Journamalism in the UK

I love this example from New Economist:

The Saturday Telegraph front page carries a rather alarmist lead story by Graeme Paton and Toby Helm: Middle classes abandon state schools Here are the first two paragraphs:

A growing proportion of middle-class parents are giving up on state education after 10 years of Labour rule by paying to educate their children in the independent sector, official figures have disclosed.

The scale of the exodus is shown for the first time in statistics indicating that many families outside the traditional fee-paying heartland of the South East are shunning comprehensives in favour of private schools.

So just how fast is this “exodus” from public schools?

Figures from the Department for Children, Schools and Families showed that on average, 7.1 per cent of 11- to 15-year-olds were taught in independent schools in 2004. But by this year the proportion had risen to 7.3 per cent – a total of 232,620 pupils.

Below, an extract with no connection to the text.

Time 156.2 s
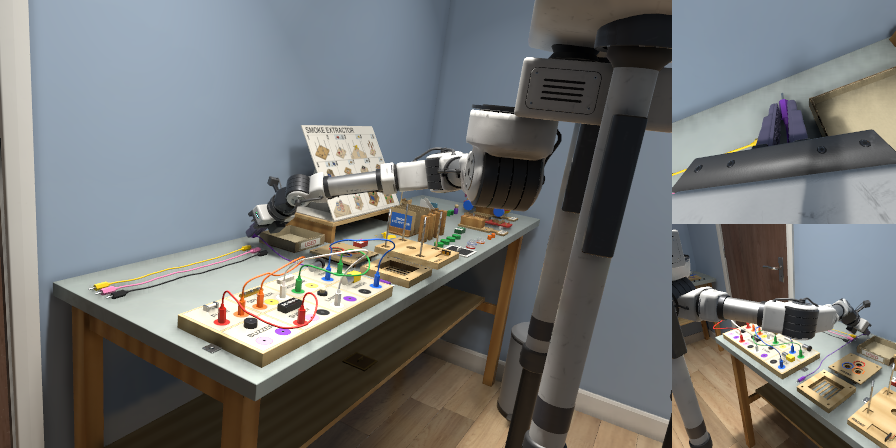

There was also a rise in the number of primary-school age children in private education over the three-year period, from 5.5 per cent to 5.6 per cent – a total of 199,030 pupils.

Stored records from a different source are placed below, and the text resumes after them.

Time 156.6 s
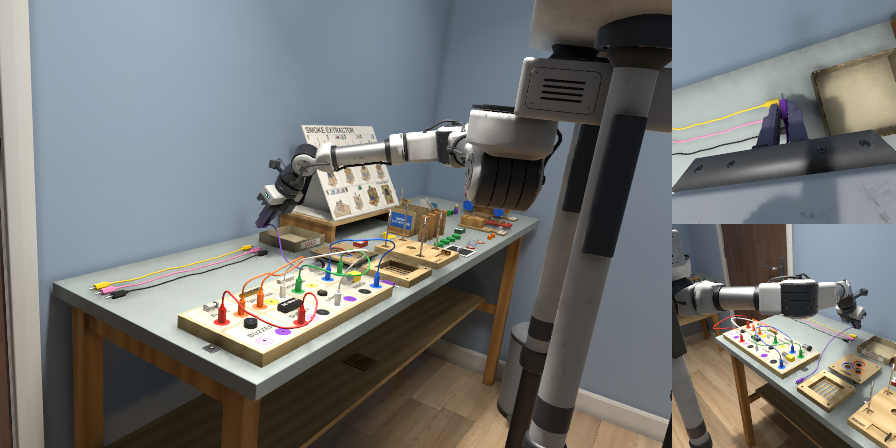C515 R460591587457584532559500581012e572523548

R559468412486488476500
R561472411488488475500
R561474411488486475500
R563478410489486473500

Yep, that’s an increase of just 0.2 or 0.1 percentage points over three years. So for 11-15 year olds that’s around a 1 percentage point increase in private school’s share every 15 years, and for primary-school aged every 30 years.

At that pace it would take 109 years for private school’s share of high school students to double (to 14.6% by 2116), and 167 years for the primary-school age share to double (to 11.2% by 2174). Even Methuselah would not have considered that an “exodus”.

The most innumerate piece of UK journalism I’ve read for quite some time.
Because a relatively high percentage of the professional class in London, where media is concentrated, go private, a lot of UK papers assume that everyone abandons the state sector in education (London private schools capture about twice the percentage of students as nationally – a small minority still). When I lived in London, my veins would pop out when I read this sort of stuff. Now – true confession – my children go to a private school which is proving wonderful. It does leave me with some residual guilt.